Consider a unit circle in the plane, shown in Figure 13 in red. The blue circle is said to kiss the red circle if it just barely touches the red circle. (Leave it to mathematicians to think that barely touching is a desirable property of a kiss.) The kissing number is the maximum number of non-overlapping blue circles that can simultaneously kiss the red circle.
In two dimensions it's easy to see that the kissing number is 6. The entire proof is shown in Figure 14. The proof is by contradiction. Assume that more than six non-overlapping blue circles can simultaneously kiss the red circle. We draw the edges from the center of the red circle to the centers of the blue circles, as shown in Figure 14. The angles between these edges must sum to exactly \(360^\circ\). Since there are more than six angles, at least one must be less than \(60^\circ\). The resulting triangle, shown in Figure 14, is an isosceles triangle. The side opposite the angle that is less than \(60^\circ\) must be strictly shorter than the other two sides, which are \(2r\) in length. Thus the centers of the two circles must be closer than \(2r\) and the circles must overlap, which is a contradiction.
It is more difficult to see that in three dimensions the kissing number is 12. Indeed this was famously disputed between Isaac Newton, who correctly thought the kissing number was 12, and David Gregory, who thought it was 13. (Never bet against Newton.) Looking at the optimal configuration, it's easy to see why Gregory thought it might be possible to fit a 13th sphere in the space between the other 12. As the dimension increases there is suddenly even more space between neighboring spheres and the problem becomes even more difficult.
In fact, there are very few dimensions where we know the kissing number exactly.
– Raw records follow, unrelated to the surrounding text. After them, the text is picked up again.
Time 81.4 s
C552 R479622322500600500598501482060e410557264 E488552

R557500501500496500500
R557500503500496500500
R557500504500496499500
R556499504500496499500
In most dimensions we only have an upper and lower bound on the kissing number, and these bounds can vary by as much as several thousand spheres!
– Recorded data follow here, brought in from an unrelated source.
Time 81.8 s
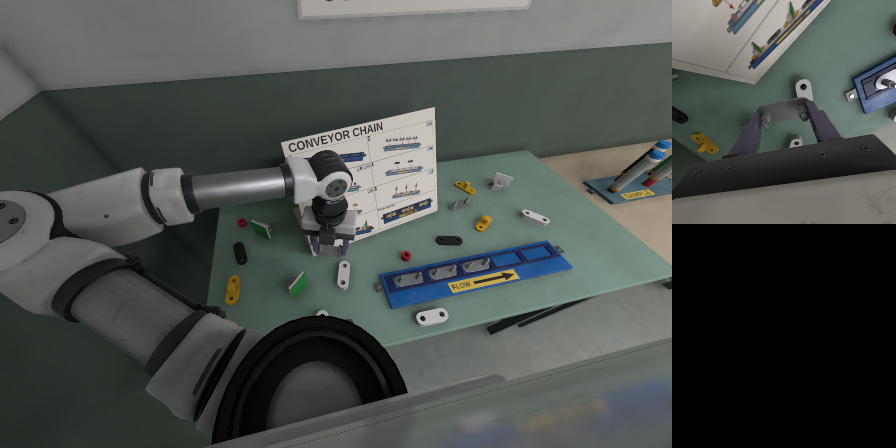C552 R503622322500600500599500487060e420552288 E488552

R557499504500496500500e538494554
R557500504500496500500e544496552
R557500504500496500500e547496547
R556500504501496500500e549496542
| Dimension | Lower Bound | Upper Bound |
|---|---|---|
| 1 | 2 | 2 |
| 2 | 6 | 6 |
| 3 | 12 | 12 |
| 4 | 24 | 24 |
| 5 | 40 | 44 |
| 6 | 72 | 78 |
| 7 | 126 | 134 |
| 8 | 240 | 240 |
| 9 | 306 | 364 |
| 10 | 500 | 554 |
| 11 | 582 | 870 |
| 12 | 840 | 1357 |
| 13 | 1154 | 2069 |
| 14 | 1606 | 3183 |
| 15 | 2564 | 4866 |
| 16 | 4320 | 7355 |
| 17 | 5346 | 11072 |
| 18 | 7398 | 16572 |
| 19 | 10668 | 24812 |
| 20 | 17400 | 36764 |
| 21 | 27720 | 54584 |
| 22 | 49896 | 82340 |
| 23 | 93150 | 124416 |
| 24 | 196560 | 196560 |
As shown in the table, we only know the kissing number exactly in dimensions one through four, eight, and twenty-four. The eight and twenty-four dimensional cases follow from special lattice structures that are known to give optimal packings. In eight dimensions the kissing number is 240, given by the \(E_8\) lattice. In twenty-four dimensions the kissing number is 196560, given by the Leech lattice. And not a single sphere more.